[nvptx] Add bar.warp.sync
On a GT 1030 (sm_61), with driver version 470.94 I run into:
...
FAIL: libgomp.oacc-c/../libgomp.oacc-c-c++-common/parallel-dims.c \
-DACC_DEVICE_TYPE_nvidia=1 -DACC_MEM_SHARED=0 -foffload=nvptx-none \
-O2 execution test
...
which minimizes to the same test-case as listed in commit "[nvptx] Update
default ptx isa to 6.3".
The first divergent branch looks like:
...
{
.reg .u32 %x;
mov.u32 %x,%tid.x;
setp.ne.u32 %r59,%x,0;
}
@ %r59 bra $L15;
mov.u64 %r48,%ar0;
mov.u32 %r22,2;
ld.u64 %r53,[%r48];
mov.u32 %r55,%r22;
mov.u32 %r54,1;
$L15:
...
and when inspecting the generated SASS, the branch is not setup as a divergent
branch, but instead as a regular branch.
This causes us to execute a shfl.sync insn in divergent mode, which is likely
to cause trouble given a remark in the ptx isa version 6.3, which mentions
that for .target sm_6x or below, all threads must excute the same
shfl.sync instruction in convergence.
Fix this by placing a "bar.warp.sync 0xffffffff" at the desired convergence
point (in the example above, after $L15).

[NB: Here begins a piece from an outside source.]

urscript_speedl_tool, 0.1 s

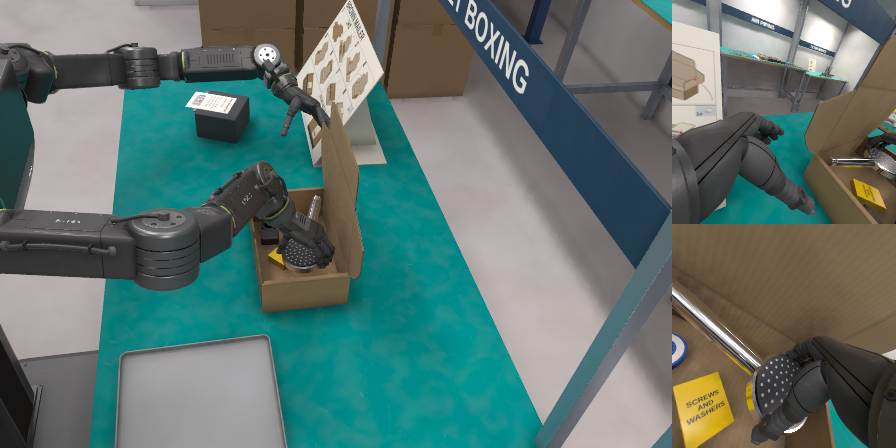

Tested on x86_64 with nvptx accelerator.
gcc/ChangeLog:
2022-01-31 Tom de Vries <tdevries@suse.de>
* config/nvptx/nvptx.cc (nvptx_single): Use nvptx_warpsync.
* config/nvptx/nvptx.md (define_c_enum "unspecv"): Add
UNSPECV_WARPSYNC.
(define_insn "nvptx_warpsync"): New define_insn.